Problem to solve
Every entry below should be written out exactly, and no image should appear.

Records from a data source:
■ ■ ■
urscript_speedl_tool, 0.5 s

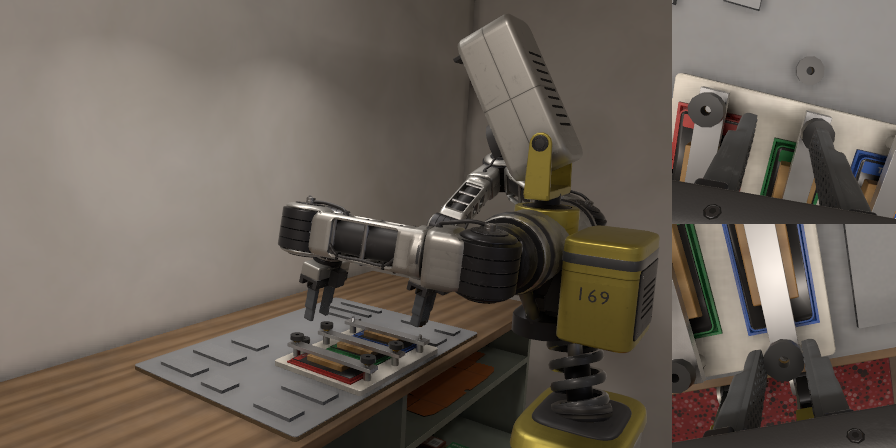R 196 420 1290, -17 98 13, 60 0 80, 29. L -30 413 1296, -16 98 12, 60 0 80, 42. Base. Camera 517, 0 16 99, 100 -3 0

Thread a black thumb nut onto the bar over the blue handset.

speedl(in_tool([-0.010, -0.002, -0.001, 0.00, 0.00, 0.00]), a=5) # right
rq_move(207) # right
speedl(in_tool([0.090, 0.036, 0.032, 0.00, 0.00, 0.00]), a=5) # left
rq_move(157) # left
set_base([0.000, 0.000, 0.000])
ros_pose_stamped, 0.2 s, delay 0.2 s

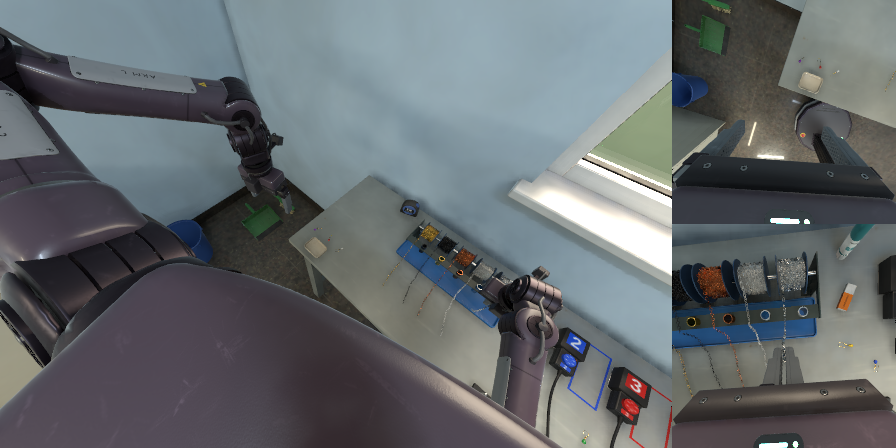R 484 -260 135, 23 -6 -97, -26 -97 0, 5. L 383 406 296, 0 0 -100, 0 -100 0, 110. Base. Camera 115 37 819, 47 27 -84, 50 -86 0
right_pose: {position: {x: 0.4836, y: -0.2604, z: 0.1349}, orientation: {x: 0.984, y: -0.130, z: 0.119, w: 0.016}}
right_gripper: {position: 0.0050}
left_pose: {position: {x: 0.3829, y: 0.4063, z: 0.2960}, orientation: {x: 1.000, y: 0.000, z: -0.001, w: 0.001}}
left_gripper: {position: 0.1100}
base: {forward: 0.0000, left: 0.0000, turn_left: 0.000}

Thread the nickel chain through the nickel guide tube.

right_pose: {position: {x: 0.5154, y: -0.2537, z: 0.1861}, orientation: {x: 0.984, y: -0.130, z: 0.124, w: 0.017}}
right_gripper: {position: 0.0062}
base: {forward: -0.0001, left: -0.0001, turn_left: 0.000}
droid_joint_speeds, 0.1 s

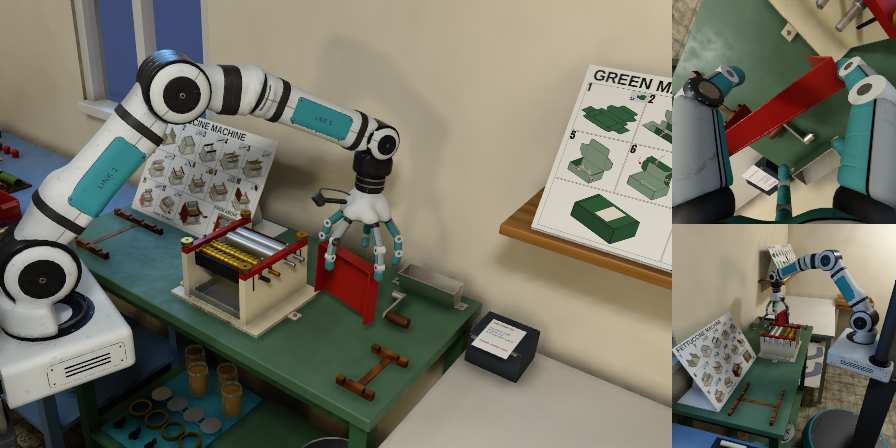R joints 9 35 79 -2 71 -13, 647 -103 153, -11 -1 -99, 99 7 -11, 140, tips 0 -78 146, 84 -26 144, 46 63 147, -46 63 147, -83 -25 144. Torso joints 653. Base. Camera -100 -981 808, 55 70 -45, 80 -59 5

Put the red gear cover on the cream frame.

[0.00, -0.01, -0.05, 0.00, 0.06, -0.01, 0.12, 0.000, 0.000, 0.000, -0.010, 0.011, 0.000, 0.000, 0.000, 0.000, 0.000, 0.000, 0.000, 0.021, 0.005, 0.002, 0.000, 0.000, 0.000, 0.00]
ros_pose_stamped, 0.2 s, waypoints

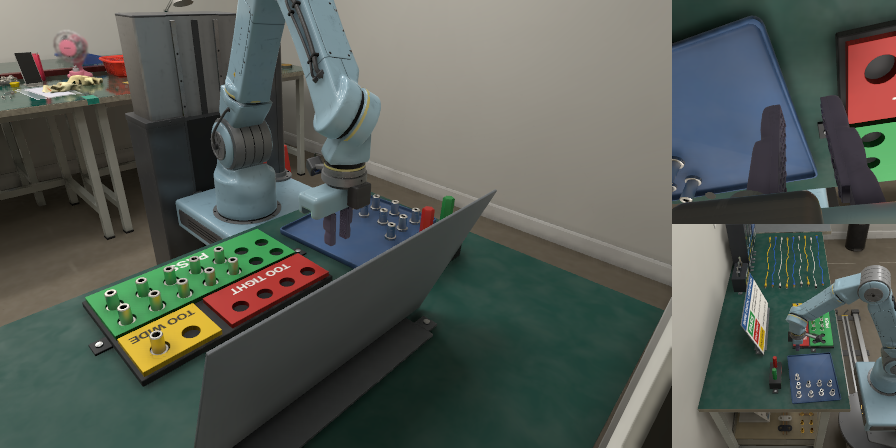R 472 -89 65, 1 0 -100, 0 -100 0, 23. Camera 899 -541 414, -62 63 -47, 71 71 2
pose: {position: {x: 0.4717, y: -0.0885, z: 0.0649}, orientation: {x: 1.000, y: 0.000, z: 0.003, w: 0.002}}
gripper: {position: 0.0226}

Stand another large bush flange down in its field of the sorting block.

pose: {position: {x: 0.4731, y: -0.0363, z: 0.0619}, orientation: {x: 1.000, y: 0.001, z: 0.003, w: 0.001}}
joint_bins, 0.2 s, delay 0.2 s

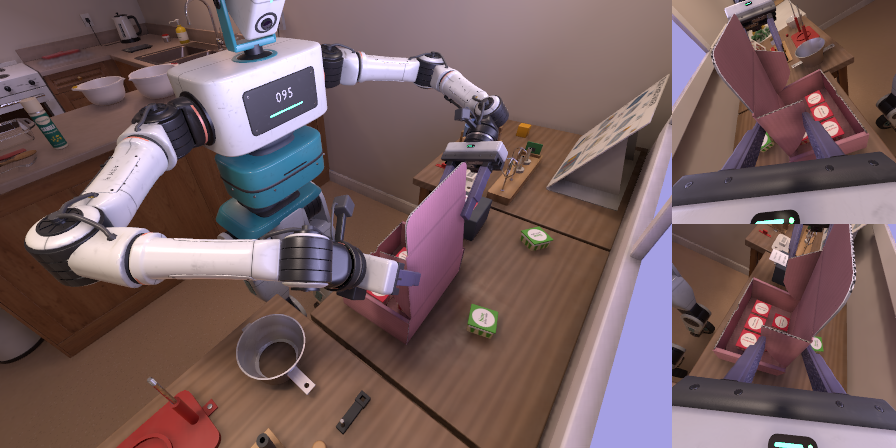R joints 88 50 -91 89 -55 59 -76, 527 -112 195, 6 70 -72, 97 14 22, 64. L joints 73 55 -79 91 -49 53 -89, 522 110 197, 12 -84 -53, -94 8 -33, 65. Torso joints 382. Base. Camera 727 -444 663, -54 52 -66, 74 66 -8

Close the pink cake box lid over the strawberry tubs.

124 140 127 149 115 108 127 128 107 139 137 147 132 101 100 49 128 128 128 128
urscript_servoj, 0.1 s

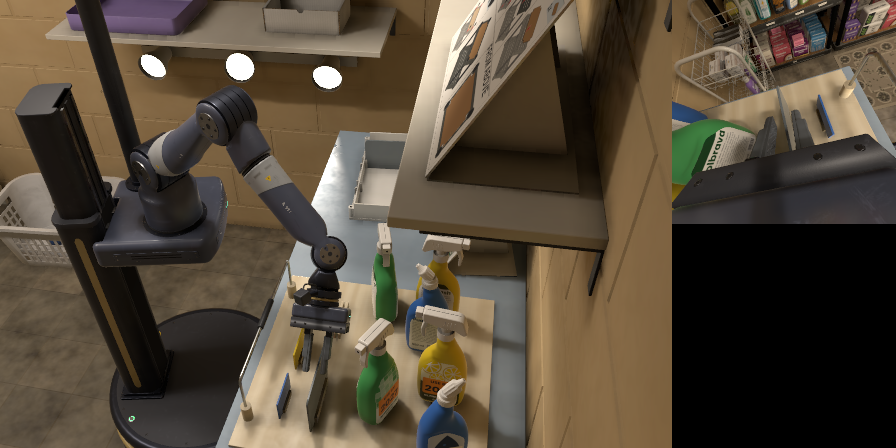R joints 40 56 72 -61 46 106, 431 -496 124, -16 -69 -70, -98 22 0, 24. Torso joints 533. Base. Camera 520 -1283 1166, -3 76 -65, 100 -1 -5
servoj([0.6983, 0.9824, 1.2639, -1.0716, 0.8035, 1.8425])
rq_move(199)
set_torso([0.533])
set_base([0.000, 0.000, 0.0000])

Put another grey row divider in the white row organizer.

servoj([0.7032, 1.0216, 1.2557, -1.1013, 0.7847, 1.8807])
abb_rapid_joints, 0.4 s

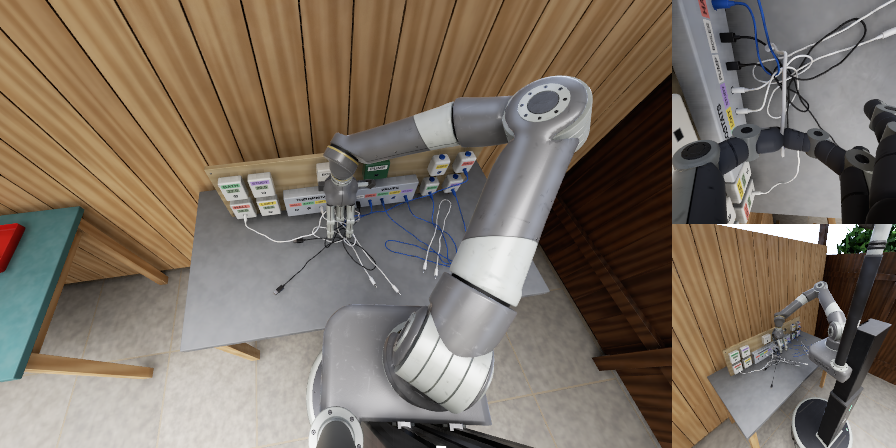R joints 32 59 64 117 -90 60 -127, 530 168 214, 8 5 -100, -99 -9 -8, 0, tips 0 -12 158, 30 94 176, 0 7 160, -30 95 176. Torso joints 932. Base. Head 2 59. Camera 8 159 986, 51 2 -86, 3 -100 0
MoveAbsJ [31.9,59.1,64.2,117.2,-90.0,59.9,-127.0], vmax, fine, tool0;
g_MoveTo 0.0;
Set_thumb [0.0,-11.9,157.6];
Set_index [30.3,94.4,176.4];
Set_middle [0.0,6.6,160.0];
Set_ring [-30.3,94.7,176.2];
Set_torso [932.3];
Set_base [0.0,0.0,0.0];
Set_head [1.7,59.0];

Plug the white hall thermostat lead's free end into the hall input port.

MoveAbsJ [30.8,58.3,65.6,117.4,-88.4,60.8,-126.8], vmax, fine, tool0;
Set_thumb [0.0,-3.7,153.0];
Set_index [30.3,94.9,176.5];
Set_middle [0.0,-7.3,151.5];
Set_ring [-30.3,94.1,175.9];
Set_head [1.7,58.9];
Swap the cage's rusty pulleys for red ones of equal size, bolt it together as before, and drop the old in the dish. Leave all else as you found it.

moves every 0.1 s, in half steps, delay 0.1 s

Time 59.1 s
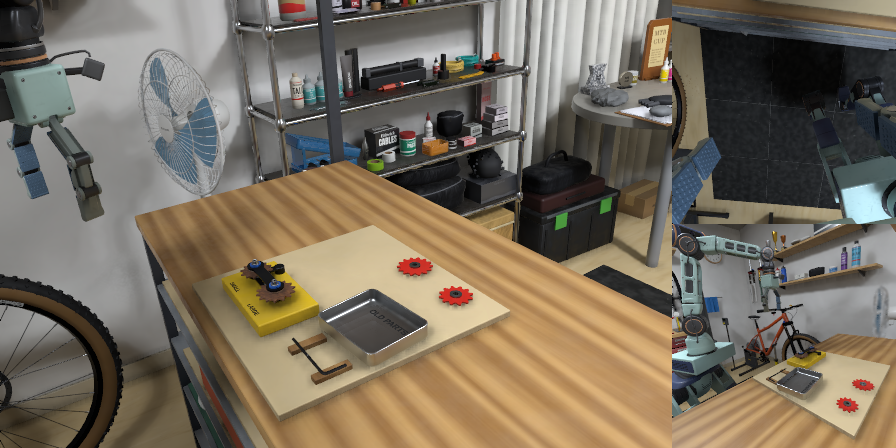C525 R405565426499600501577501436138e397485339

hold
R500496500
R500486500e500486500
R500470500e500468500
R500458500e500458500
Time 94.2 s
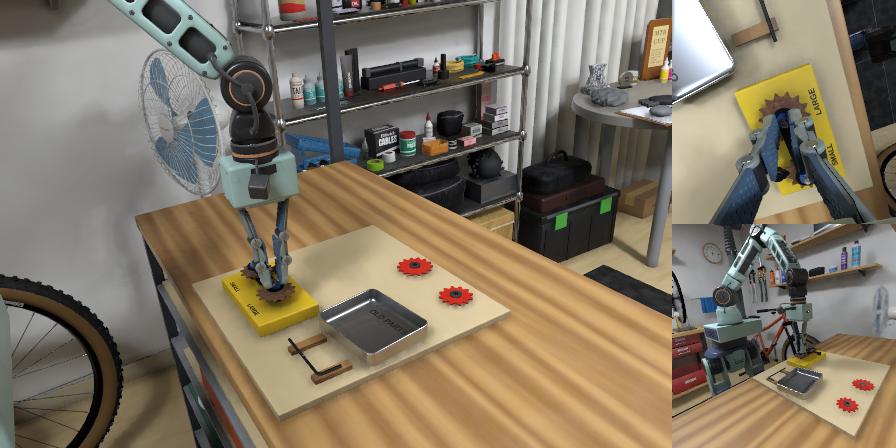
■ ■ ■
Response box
urscript_speedl_tool, 0.5 s

R 196 420 1290, -17 98 13, 60 0 80, 29. L -30 413 1296, -16 98 12, 60 0 80, 42. Base. Camera 517, 0 16 99, 100 -3 0

Thread a black thumb nut onto the bar over the blue handset.

speedl(in_tool([-0.010, -0.002, -0.001, 0.00, 0.00, 0.00]), a=5) # right
rq_move(207) # right
speedl(in_tool([0.090, 0.036, 0.032, 0.00, 0.00, 0.00]), a=5) # left
rq_move(157) # left
set_base([0.000, 0.000, 0.000])
ros_pose_stamped, 0.2 s, delay 0.2 s

R 484 -260 135, 23 -6 -97, -26 -97 0, 5. L 383 406 296, 0 0 -100, 0 -100 0, 110. Base. Camera 115 37 819, 47 27 -84, 50 -86 0
right_pose: {position: {x: 0.4836, y: -0.2604, z: 0.1349}, orientation: {x: 0.984, y: -0.130, z: 0.119, w: 0.016}}
right_gripper: {position: 0.0050}
left_pose: {position: {x: 0.3829, y: 0.4063, z: 0.2960}, orientation: {x: 1.000, y: 0.000, z: -0.001, w: 0.001}}
left_gripper: {position: 0.1100}
base: {forward: 0.0000, left: 0.0000, turn_left: 0.000}

Thread the nickel chain through the nickel guide tube.

right_pose: {position: {x: 0.5154, y: -0.2537, z: 0.1861}, orientation: {x: 0.984, y: -0.130, z: 0.124, w: 0.017}}
right_gripper: {position: 0.0062}
base: {forward: -0.0001, left: -0.0001, turn_left: 0.000}
droid_joint_speeds, 0.1 s

R joints 9 35 79 -2 71 -13, 647 -103 153, -11 -1 -99, 99 7 -11, 140, tips 0 -78 146, 84 -26 144, 46 63 147, -46 63 147, -83 -25 144. Torso joints 653. Base. Camera -100 -981 808, 55 70 -45, 80 -59 5

Put the red gear cover on the cream frame.

[0.00, -0.01, -0.05, 0.00, 0.06, -0.01, 0.12, 0.000, 0.000, 0.000, -0.010, 0.011, 0.000, 0.000, 0.000, 0.000, 0.000, 0.000, 0.000, 0.021, 0.005, 0.002, 0.000, 0.000, 0.000, 0.00]
ros_pose_stamped, 0.2 s, waypoints

R 472 -89 65, 1 0 -100, 0 -100 0, 23. Camera 899 -541 414, -62 63 -47, 71 71 2
pose: {position: {x: 0.4717, y: -0.0885, z: 0.0649}, orientation: {x: 1.000, y: 0.000, z: 0.003, w: 0.002}}
gripper: {position: 0.0226}

Stand another large bush flange down in its field of the sorting block.

pose: {position: {x: 0.4731, y: -0.0363, z: 0.0619}, orientation: {x: 1.000, y: 0.001, z: 0.003, w: 0.001}}
joint_bins, 0.2 s, delay 0.2 s

R joints 88 50 -91 89 -55 59 -76, 527 -112 195, 6 70 -72, 97 14 22, 64. L joints 73 55 -79 91 -49 53 -89, 522 110 197, 12 -84 -53, -94 8 -33, 65. Torso joints 382. Base. Camera 727 -444 663, -54 52 -66, 74 66 -8

Close the pink cake box lid over the strawberry tubs.

124 140 127 149 115 108 127 128 107 139 137 147 132 101 100 49 128 128 128 128
urscript_servoj, 0.1 s

R joints 40 56 72 -61 46 106, 431 -496 124, -16 -69 -70, -98 22 0, 24. Torso joints 533. Base. Camera 520 -1283 1166, -3 76 -65, 100 -1 -5
servoj([0.6983, 0.9824, 1.2639, -1.0716, 0.8035, 1.8425])
rq_move(199)
set_torso([0.533])
set_base([0.000, 0.000, 0.0000])

Put another grey row divider in the white row organizer.

servoj([0.7032, 1.0216, 1.2557, -1.1013, 0.7847, 1.8807])
abb_rapid_joints, 0.4 s

R joints 32 59 64 117 -90 60 -127, 530 168 214, 8 5 -100, -99 -9 -8, 0, tips 0 -12 158, 30 94 176, 0 7 160, -30 95 176. Torso joints 932. Base. Head 2 59. Camera 8 159 986, 51 2 -86, 3 -100 0
MoveAbsJ [31.9,59.1,64.2,117.2,-90.0,59.9,-127.0], vmax, fine, tool0;
g_MoveTo 0.0;
Set_thumb [0.0,-11.9,157.6];
Set_index [30.3,94.4,176.4];
Set_middle [0.0,6.6,160.0];
Set_ring [-30.3,94.7,176.2];
Set_torso [932.3];
Set_base [0.0,0.0,0.0];
Set_head [1.7,59.0];

Plug the white hall thermostat lead's free end into the hall input port.

MoveAbsJ [30.8,58.3,65.6,117.4,-88.4,60.8,-126.8], vmax, fine, tool0;
Set_thumb [0.0,-3.7,153.0];
Set_index [30.3,94.9,176.5];
Set_middle [0.0,-7.3,151.5];
Set_ring [-30.3,94.1,175.9];
Set_head [1.7,58.9];
Swap the cage's rusty pulleys for red ones of equal size, bolt it together as before, and drop the old in the dish. Leave all else as you found it.

moves every 0.1 s, in half steps, delay 0.1 s

Time 59.1 s
C525 R405565426499600501577501436138e397485339

hold
R500496500
R500486500e500486500
R500470500e500468500
R500458500e500458500
Time 94.2 s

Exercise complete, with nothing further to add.